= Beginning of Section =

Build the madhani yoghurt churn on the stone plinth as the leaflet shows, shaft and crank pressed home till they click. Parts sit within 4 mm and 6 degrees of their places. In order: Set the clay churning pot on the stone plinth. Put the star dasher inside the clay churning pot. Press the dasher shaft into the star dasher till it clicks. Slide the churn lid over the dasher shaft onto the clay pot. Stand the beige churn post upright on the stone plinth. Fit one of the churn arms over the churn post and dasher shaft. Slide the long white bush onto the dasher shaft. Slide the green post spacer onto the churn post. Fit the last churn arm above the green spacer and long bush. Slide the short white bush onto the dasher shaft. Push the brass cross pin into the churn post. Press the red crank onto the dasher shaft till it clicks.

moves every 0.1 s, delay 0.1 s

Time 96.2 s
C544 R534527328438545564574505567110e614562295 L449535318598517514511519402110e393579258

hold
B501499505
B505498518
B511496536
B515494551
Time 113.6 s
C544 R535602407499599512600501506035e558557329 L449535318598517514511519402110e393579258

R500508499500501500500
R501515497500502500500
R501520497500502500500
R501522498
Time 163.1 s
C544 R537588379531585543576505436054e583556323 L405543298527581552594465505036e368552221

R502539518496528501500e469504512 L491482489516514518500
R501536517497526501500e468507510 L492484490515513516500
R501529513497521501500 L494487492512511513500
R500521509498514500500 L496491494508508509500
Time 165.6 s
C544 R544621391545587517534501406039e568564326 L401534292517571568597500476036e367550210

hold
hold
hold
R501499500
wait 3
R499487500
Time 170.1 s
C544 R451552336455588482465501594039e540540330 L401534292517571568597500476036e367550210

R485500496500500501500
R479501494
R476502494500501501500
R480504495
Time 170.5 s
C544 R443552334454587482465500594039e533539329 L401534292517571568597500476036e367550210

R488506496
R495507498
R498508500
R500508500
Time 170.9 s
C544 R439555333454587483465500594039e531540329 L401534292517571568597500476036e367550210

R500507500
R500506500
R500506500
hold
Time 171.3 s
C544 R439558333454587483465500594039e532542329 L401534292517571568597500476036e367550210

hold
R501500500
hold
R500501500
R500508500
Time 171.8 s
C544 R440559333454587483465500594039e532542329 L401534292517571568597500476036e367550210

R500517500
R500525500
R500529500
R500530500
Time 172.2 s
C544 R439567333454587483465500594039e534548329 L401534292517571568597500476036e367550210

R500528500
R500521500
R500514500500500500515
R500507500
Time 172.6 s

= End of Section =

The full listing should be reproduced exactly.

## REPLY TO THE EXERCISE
Build the madhani yoghurt churn on the stone plinth as the leaflet shows, shaft and crank pressed home till they click. Parts sit within 4 mm and 6 degrees of their places. In order: Set the clay churning pot on the stone plinth. Put the star dasher inside the clay churning pot. Press the dasher shaft into the star dasher till it clicks. Slide the churn lid over the dasher shaft onto the clay pot. Stand the beige churn post upright on the stone plinth. Fit one of the churn arms over the churn post and dasher shaft. Slide the long white bush onto the dasher shaft. Slide the green post spacer onto the churn post. Fit the last churn arm above the green spacer and long bush. Slide the short white bush onto the dasher shaft. Push the brass cross pin into the churn post. Press the red crank onto the dasher shaft till it clicks.

moves every 0.1 s, delay 0.1 s

Time 96.2 s
C544 R534527328438545564574505567110e614562295 L449535318598517514511519402110e393579258

hold
B501499505
B505498518
B511496536
B515494551
Time 113.6 s
C544 R535602407499599512600501506035e558557329 L449535318598517514511519402110e393579258

R500508499500501500500
R501515497500502500500
R501520497500502500500
R501522498
Time 163.1 s
C544 R537588379531585543576505436054e583556323 L405543298527581552594465505036e368552221

R502539518496528501500e469504512 L491482489516514518500
R501536517497526501500e468507510 L492484490515513516500
R501529513497521501500 L494487492512511513500
R500521509498514500500 L496491494508508509500
Time 165.6 s
C544 R544621391545587517534501406039e568564326 L401534292517571568597500476036e367550210

hold
hold
hold
R501499500
wait 3
R499487500
Time 170.1 s
C544 R451552336455588482465501594039e540540330 L401534292517571568597500476036e367550210

R485500496500500501500
R479501494
R476502494500501501500
R480504495
Time 170.5 s
C544 R443552334454587482465500594039e533539329 L401534292517571568597500476036e367550210

R488506496
R495507498
R498508500
R500508500
Time 170.9 s
C544 R439555333454587483465500594039e531540329 L401534292517571568597500476036e367550210

R500507500
R500506500
R500506500
hold
Time 171.3 s
C544 R439558333454587483465500594039e532542329 L401534292517571568597500476036e367550210

hold
R501500500
hold
R500501500
R500508500
Time 171.8 s
C544 R440559333454587483465500594039e532542329 L401534292517571568597500476036e367550210

R500517500
R500525500
R500529500
R500530500
Time 172.2 s
C544 R439567333454587483465500594039e534548329 L401534292517571568597500476036e367550210

R500528500
R500521500
R500514500500500500515
R500507500
Time 172.6 s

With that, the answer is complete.